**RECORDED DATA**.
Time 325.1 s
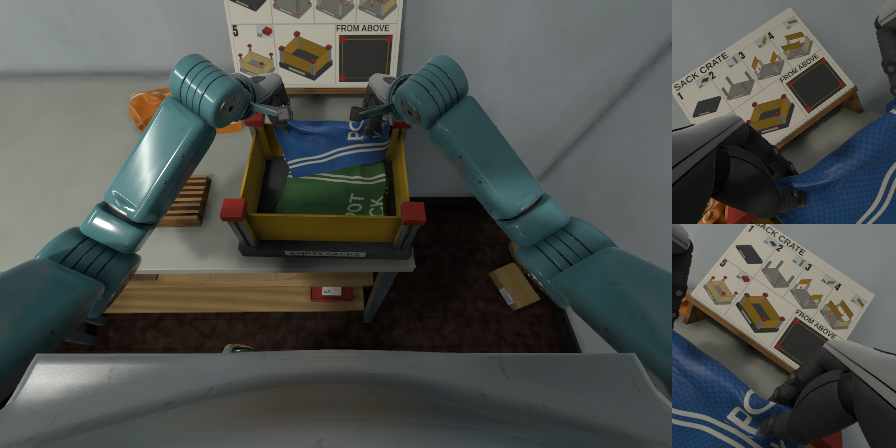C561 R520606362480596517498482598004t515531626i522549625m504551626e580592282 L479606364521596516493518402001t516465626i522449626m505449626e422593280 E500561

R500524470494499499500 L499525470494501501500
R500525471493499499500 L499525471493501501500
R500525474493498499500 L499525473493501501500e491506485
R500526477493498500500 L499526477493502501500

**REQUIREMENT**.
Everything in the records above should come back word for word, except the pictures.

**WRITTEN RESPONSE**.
Time 325.1 s
C561 R520606362480596517498482598004t515531626i522549625m504551626e580592282 L479606364521596516493518402001t516465626i522449626m505449626e422593280 E500561

R500524470494499499500 L499525470494501501500
R500525471493499499500 L499525471493501501500
R500525474493498499500 L499525473493501501500e491506485
R500526477493498500500 L499526477493502501500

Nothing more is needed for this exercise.